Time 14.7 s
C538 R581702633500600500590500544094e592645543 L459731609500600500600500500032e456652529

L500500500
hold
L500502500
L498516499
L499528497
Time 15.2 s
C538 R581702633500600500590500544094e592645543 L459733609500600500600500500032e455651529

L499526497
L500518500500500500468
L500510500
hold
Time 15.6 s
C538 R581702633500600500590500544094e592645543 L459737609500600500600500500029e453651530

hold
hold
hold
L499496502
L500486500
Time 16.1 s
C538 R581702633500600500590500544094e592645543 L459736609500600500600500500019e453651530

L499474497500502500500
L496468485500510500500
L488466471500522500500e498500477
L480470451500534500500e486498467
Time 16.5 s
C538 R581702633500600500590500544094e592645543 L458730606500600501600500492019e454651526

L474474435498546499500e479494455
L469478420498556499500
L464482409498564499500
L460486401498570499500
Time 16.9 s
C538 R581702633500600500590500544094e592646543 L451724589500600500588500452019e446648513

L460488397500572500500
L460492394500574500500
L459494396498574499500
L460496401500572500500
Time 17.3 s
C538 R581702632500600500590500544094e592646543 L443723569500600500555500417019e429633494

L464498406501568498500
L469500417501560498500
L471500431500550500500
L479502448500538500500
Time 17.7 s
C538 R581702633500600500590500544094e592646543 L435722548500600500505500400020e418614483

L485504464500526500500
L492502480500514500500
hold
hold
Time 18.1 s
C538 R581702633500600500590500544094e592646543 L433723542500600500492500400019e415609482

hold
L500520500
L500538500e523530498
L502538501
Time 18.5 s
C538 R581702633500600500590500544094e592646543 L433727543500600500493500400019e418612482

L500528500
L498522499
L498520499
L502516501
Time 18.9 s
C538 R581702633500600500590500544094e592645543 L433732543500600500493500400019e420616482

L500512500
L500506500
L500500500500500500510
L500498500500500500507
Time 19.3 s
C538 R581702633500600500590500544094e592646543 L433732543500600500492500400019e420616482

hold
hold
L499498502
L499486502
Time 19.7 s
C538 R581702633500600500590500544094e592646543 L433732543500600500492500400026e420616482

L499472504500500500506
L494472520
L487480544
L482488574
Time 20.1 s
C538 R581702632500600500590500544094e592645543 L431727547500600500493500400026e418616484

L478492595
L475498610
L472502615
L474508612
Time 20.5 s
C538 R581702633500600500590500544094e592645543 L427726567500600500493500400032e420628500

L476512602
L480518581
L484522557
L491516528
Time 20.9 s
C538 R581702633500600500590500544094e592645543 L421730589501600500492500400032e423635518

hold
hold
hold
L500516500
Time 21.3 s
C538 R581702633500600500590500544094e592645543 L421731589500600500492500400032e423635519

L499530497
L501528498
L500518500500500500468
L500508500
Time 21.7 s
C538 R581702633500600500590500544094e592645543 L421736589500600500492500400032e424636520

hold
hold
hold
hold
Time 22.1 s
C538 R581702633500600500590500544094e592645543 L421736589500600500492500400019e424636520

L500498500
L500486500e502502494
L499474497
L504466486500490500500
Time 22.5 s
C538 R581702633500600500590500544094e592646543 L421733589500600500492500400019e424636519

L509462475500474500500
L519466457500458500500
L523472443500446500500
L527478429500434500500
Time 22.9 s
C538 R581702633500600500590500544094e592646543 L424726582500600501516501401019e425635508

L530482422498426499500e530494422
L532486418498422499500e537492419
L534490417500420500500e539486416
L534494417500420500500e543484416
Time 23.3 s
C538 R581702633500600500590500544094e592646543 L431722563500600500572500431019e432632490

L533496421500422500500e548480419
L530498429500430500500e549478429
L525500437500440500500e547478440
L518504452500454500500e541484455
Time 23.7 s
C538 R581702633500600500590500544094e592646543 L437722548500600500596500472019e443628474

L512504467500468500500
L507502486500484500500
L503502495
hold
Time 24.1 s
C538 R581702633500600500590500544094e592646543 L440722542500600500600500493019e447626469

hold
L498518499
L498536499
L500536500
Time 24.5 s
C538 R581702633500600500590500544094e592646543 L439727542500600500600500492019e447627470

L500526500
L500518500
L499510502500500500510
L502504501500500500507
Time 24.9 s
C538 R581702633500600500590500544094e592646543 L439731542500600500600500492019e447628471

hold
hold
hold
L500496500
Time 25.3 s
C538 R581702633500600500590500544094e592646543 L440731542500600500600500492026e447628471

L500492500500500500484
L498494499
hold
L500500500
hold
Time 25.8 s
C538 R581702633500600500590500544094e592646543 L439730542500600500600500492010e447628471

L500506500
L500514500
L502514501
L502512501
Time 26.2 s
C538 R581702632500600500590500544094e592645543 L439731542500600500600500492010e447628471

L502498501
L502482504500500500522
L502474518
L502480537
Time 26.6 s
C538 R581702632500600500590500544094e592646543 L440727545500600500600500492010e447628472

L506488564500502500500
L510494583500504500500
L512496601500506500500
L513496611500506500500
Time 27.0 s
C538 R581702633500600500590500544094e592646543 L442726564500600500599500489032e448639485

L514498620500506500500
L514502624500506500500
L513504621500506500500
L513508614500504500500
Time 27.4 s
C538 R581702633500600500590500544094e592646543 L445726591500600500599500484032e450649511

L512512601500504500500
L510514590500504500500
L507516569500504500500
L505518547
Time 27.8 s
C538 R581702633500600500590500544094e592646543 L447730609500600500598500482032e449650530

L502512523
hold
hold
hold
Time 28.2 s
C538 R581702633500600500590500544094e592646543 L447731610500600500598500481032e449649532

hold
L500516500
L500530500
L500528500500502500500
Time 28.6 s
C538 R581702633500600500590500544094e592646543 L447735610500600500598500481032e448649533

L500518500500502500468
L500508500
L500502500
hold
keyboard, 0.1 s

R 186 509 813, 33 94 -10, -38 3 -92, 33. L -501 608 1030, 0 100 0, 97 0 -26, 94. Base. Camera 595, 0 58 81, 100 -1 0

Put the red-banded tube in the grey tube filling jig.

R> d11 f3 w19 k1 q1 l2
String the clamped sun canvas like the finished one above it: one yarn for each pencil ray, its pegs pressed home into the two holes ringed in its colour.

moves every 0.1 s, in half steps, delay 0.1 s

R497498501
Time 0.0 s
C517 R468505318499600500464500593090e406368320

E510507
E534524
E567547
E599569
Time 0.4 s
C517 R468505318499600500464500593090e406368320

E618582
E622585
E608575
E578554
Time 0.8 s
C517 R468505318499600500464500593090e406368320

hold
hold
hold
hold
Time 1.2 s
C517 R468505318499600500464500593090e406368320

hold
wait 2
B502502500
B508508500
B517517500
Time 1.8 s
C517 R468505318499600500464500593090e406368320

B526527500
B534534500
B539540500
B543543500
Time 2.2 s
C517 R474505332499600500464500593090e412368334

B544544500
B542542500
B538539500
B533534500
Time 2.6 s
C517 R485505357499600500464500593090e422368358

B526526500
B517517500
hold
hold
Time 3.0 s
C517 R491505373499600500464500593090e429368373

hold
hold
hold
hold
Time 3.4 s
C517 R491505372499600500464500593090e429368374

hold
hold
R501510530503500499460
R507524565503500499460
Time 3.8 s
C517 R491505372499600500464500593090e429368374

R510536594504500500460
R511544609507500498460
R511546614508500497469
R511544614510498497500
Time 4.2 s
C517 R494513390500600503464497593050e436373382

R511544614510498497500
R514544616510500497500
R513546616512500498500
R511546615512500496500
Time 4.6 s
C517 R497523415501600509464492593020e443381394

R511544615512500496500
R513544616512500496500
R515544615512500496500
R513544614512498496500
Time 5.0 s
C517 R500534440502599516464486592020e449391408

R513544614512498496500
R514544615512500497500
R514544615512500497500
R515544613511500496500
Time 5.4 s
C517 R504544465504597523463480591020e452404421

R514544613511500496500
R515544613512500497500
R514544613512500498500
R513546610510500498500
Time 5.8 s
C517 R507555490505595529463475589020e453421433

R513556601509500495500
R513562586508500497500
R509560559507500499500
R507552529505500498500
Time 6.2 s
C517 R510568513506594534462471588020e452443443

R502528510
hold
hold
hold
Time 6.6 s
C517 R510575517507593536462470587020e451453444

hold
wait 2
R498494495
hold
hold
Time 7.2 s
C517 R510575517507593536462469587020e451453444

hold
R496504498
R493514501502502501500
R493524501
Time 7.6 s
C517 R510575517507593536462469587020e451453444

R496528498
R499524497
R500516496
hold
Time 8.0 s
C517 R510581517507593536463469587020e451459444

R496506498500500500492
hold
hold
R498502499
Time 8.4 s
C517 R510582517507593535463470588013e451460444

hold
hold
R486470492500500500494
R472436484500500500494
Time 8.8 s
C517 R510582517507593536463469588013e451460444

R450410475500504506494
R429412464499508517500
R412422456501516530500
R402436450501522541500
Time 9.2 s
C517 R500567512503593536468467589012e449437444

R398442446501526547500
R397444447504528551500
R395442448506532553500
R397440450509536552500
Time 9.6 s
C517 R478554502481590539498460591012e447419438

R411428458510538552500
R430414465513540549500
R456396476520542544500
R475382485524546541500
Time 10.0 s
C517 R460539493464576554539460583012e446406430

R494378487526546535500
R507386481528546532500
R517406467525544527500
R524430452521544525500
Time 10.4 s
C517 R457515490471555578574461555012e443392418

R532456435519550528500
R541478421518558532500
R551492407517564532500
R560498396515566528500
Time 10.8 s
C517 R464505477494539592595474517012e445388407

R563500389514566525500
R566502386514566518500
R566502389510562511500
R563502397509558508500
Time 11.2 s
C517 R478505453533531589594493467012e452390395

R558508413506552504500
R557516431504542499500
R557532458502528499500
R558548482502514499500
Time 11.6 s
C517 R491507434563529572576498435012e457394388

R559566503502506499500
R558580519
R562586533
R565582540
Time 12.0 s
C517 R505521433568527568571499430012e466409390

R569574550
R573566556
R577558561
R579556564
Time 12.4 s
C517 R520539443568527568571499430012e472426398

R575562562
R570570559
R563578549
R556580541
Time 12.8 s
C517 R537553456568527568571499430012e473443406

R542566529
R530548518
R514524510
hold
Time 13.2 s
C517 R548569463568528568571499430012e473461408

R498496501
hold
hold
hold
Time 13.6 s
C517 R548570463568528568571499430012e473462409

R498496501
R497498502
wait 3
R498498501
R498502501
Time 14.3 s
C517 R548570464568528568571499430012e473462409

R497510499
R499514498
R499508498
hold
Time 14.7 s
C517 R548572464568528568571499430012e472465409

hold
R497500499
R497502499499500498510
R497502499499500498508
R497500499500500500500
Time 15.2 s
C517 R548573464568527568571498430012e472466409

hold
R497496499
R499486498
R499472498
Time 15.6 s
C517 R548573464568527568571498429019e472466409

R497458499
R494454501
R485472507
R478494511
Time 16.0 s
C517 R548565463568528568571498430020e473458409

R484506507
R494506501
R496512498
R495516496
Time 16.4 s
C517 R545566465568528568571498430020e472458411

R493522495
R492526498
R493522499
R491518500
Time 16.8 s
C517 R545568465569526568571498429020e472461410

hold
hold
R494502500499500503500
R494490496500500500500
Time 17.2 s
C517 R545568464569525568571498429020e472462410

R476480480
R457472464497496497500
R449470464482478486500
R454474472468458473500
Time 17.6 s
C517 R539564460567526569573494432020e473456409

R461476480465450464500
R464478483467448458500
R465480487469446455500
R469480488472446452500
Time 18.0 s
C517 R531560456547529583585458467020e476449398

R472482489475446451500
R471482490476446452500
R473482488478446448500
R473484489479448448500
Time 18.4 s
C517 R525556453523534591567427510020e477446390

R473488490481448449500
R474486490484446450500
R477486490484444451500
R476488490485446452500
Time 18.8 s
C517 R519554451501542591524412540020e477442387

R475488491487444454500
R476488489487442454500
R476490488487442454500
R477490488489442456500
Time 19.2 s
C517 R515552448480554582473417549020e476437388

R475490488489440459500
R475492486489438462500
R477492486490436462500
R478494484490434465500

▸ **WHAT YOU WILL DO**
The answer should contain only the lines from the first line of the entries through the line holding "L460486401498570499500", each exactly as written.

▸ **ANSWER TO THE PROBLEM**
Time 14.7 s
C538 R581702633500600500590500544094e592645543 L459731609500600500600500500032e456652529

L500500500
hold
L500502500
L498516499
L499528497
Time 15.2 s
C538 R581702633500600500590500544094e592645543 L459733609500600500600500500032e455651529

L499526497
L500518500500500500468
L500510500
hold
Time 15.6 s
C538 R581702633500600500590500544094e592645543 L459737609500600500600500500029e453651530

hold
hold
hold
L499496502
L500486500
Time 16.1 s
C538 R581702633500600500590500544094e592645543 L459736609500600500600500500019e453651530

L499474497500502500500
L496468485500510500500
L488466471500522500500e498500477
L480470451500534500500e486498467
Time 16.5 s
C538 R581702633500600500590500544094e592645543 L458730606500600501600500492019e454651526

L474474435498546499500e479494455
L469478420498556499500
L464482409498564499500
L460486401498570499500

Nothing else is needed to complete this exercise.